Loi sur la sécurité à Hong Kong : la cour d’appel rend son verdict pour les figures de l’opposition emprisonnées

La justice d’appel de Hong Kong s’est prononcée ce lundi sur le dossier des militants pro-démocratie, une affaire emblématique liée à la loi sur la sécurité nationale imposée par Pékin. Cette décision concerne les recours introduits par plusieurs figures de l’opposition condamnées pour subversion.

La cour a rejeté les appels formulés par les militants incarcérés. Onze d’entre eux, qui contestaient leur culpabilité, ont vu leur requête déboutée. Parmi ces personnalités figurent d’anciens parlementaires tels que Leung Kwok-hung, Lam Cheuk-ting, Raymond Chan et Helena Wong, ainsi que l’ancienne journaliste Gwyneth Ho. Les magistrats ont également rejeté l’intégralité des recours portant sur la durée des peines prononcées en première instance.

Une exception notable concerne Lawrence Lau, un ancien conseiller de district pro-démocratie. Les juges ont confirmé son acquittement, rejetant ainsi l’appel formulé par l’accusation à son encontre.

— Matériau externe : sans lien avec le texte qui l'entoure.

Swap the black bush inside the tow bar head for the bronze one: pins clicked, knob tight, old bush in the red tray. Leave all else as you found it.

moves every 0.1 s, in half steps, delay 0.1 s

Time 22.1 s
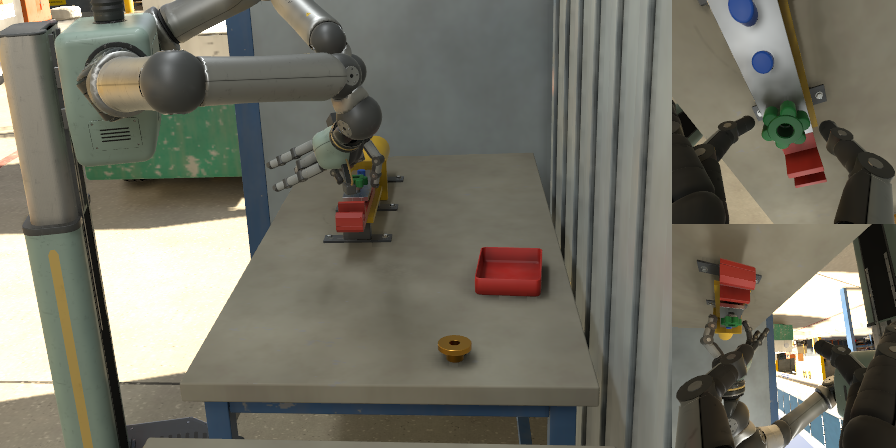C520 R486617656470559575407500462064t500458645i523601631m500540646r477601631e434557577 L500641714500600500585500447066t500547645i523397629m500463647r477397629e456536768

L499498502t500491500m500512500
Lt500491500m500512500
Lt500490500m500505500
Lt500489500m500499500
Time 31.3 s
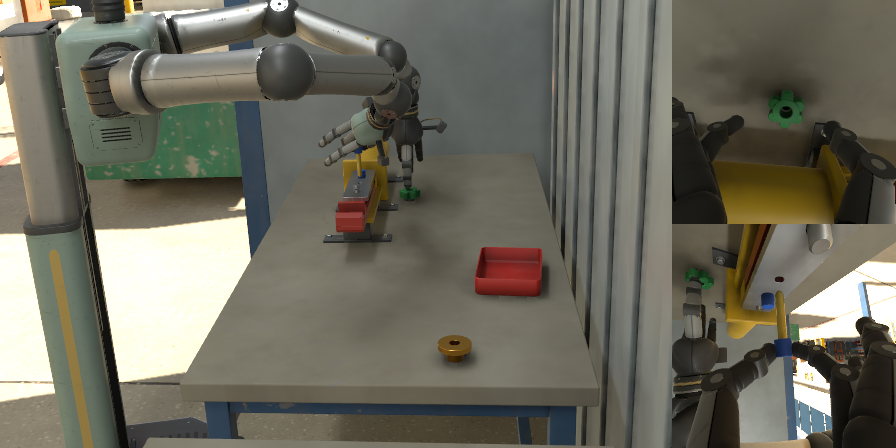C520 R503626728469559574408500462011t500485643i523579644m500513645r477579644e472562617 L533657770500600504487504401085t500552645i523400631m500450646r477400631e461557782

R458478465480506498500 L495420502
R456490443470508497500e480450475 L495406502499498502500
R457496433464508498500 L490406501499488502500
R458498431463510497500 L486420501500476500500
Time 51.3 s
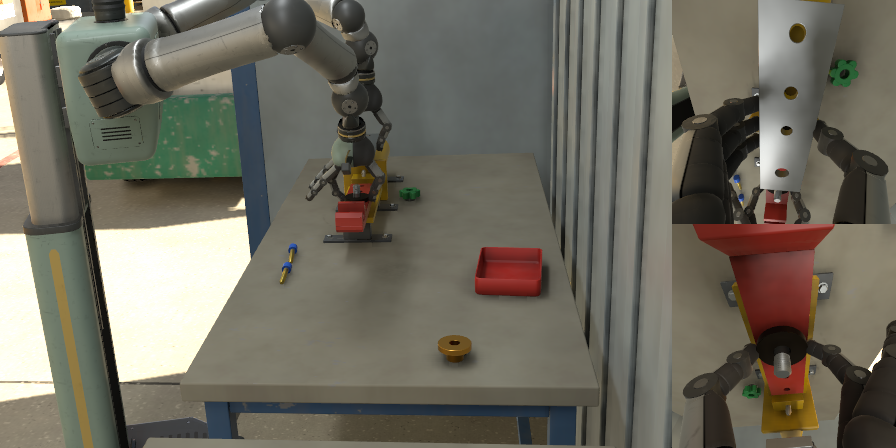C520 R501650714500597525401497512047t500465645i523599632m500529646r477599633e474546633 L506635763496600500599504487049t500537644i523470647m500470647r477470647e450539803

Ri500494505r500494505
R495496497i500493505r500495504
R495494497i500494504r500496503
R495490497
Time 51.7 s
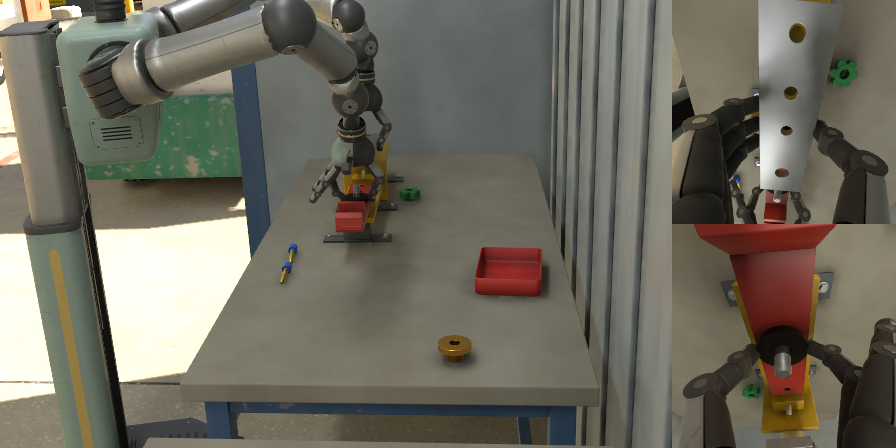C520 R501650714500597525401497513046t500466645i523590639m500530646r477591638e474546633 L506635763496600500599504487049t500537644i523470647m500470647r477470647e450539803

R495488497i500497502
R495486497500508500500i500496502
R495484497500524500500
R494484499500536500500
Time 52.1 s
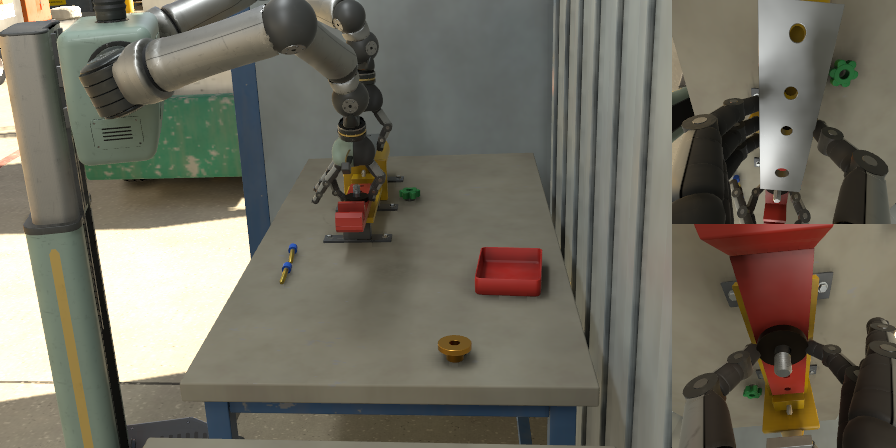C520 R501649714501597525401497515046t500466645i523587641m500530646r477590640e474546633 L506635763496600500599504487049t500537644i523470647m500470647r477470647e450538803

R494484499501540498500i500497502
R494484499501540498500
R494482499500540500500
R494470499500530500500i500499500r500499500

Ce dossier, connu sous le nom des « 47 de Hong Kong », trouve son origine dans l’organisation d’élections primaires non officielles en juillet 2020, à la suite des vastes manifestations de 2019. Le camp pro-démocratie espérait y désigner ses candidats pour les élections législatives, avec l’objectif d’obtenir une majorité permettant de bloquer le budget de la ville et d’imposer des réformes. Les autorités avaient qualifié cette initiative de complot subversif, procédant à des arrestations massives quelques mois plus tard. En 2024, quarante-cinq des accusés avaient écopé de peines allant de quatre à dix ans de prison.

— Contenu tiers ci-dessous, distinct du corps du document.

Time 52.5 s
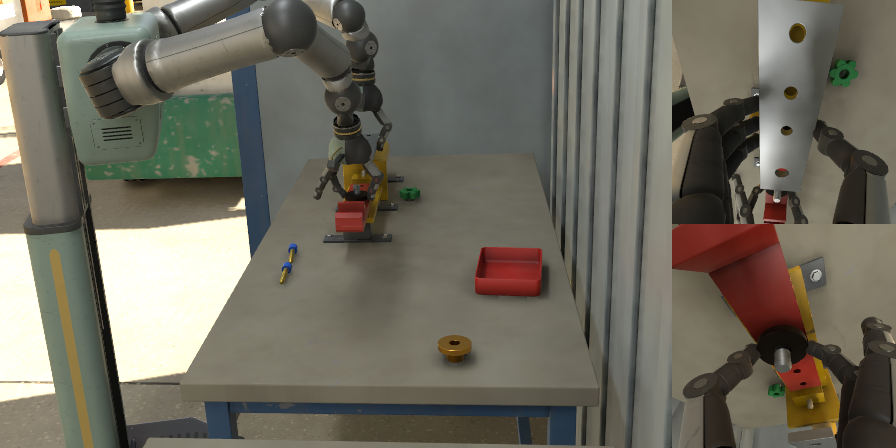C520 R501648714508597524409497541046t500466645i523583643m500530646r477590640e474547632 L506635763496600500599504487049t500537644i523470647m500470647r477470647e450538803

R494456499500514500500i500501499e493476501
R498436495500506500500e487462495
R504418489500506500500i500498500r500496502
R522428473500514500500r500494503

Lors du procès, l’accusation a soutenu que l’objectif des militants était de paralyser le gouvernement local et de forcer la démission de l’exécutif. La défense, représentée notamment par l’avocat Erik Shum, a argué que le blocage du budget constituait un mécanisme de contrôle prévu par la mini-constitution du territoire.

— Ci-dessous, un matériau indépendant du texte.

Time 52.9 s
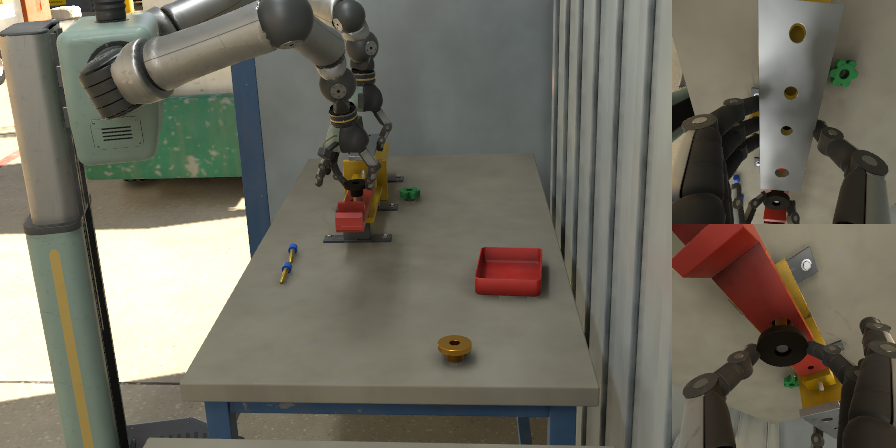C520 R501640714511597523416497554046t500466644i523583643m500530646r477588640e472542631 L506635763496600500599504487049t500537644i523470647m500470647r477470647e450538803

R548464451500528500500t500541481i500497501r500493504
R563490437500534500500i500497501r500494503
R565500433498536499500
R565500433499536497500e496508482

Certains des accusés ont déjà passé près de cinq ans derrière les barreaux. Le mois dernier, dix-huit autres prévenus n’ayant pas fait appel ont été libérés après avoir purgé leur peine. Selon le média Al Jazeera, cette décision judiciaire s’inscrit dans un contexte de durcissement des restrictions sur la liberté d’expression à Hong Kong, marqué au début du mois par la condamnation à vingt ans de prison du magnat de la presse Jimmy Lai.